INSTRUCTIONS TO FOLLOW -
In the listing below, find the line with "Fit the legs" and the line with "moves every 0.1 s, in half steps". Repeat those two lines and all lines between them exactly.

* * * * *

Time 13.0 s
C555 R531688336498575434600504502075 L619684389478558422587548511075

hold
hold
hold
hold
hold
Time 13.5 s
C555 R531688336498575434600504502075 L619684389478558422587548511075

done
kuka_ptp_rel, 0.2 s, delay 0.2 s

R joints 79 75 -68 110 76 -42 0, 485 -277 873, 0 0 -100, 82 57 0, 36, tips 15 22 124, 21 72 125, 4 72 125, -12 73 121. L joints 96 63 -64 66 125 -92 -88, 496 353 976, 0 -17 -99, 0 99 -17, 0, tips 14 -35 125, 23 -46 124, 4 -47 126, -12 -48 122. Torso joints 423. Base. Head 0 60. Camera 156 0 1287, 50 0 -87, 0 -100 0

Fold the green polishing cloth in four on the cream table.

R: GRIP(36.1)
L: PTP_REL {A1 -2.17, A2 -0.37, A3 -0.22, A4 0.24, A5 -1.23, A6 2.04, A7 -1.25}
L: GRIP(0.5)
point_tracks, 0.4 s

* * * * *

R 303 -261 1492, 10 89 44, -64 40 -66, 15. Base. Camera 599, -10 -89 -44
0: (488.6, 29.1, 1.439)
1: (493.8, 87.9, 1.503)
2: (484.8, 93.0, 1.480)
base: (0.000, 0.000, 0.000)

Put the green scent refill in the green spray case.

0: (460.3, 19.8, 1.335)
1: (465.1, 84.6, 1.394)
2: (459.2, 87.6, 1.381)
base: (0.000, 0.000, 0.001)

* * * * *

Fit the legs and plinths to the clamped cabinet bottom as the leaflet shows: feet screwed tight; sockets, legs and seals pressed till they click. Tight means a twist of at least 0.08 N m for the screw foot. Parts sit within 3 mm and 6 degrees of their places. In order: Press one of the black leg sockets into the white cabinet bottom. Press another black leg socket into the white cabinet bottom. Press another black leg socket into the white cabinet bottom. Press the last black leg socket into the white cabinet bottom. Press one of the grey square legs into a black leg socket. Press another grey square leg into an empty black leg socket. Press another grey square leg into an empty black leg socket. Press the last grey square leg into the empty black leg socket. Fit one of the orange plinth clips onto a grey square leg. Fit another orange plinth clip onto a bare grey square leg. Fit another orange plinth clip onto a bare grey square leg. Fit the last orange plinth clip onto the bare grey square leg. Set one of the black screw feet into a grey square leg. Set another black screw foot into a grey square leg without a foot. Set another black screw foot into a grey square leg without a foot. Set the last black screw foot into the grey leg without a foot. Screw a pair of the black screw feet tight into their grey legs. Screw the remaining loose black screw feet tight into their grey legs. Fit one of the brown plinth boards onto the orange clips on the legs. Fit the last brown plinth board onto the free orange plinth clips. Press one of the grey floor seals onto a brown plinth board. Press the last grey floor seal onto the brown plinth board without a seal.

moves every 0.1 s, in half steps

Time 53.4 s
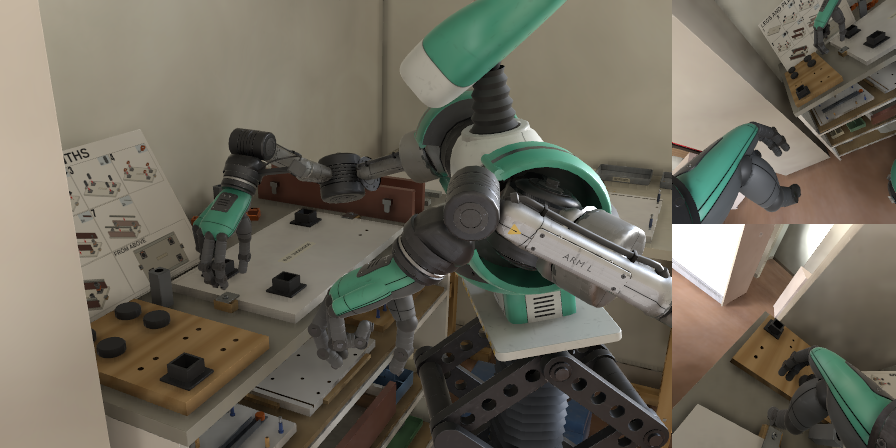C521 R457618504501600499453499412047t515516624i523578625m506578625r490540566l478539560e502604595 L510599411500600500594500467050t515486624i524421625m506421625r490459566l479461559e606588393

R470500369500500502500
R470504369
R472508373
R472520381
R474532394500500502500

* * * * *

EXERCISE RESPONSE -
Fit the legs and plinths to the clamped cabinet bottom as the leaflet shows: feet screwed tight; sockets, legs and seals pressed till they click. Tight means a twist of at least 0.08 N m for the screw foot. Parts sit within 3 mm and 6 degrees of their places. In order: Press one of the black leg sockets into the white cabinet bottom. Press another black leg socket into the white cabinet bottom. Press another black leg socket into the white cabinet bottom. Press the last black leg socket into the white cabinet bottom. Press one of the grey square legs into a black leg socket. Press another grey square leg into an empty black leg socket. Press another grey square leg into an empty black leg socket. Press the last grey square leg into the empty black leg socket. Fit one of the orange plinth clips onto a grey square leg. Fit another orange plinth clip onto a bare grey square leg. Fit another orange plinth clip onto a bare grey square leg. Fit the last orange plinth clip onto the bare grey square leg. Set one of the black screw feet into a grey square leg. Set another black screw foot into a grey square leg without a foot. Set another black screw foot into a grey square leg without a foot. Set the last black screw foot into the grey leg without a foot. Screw a pair of the black screw feet tight into their grey legs. Screw the remaining loose black screw feet tight into their grey legs. Fit one of the brown plinth boards onto the orange clips on the legs. Fit the last brown plinth board onto the free orange plinth clips. Press one of the grey floor seals onto a brown plinth board. Press the last grey floor seal onto the brown plinth board without a seal.

moves every 0.1 s, in half steps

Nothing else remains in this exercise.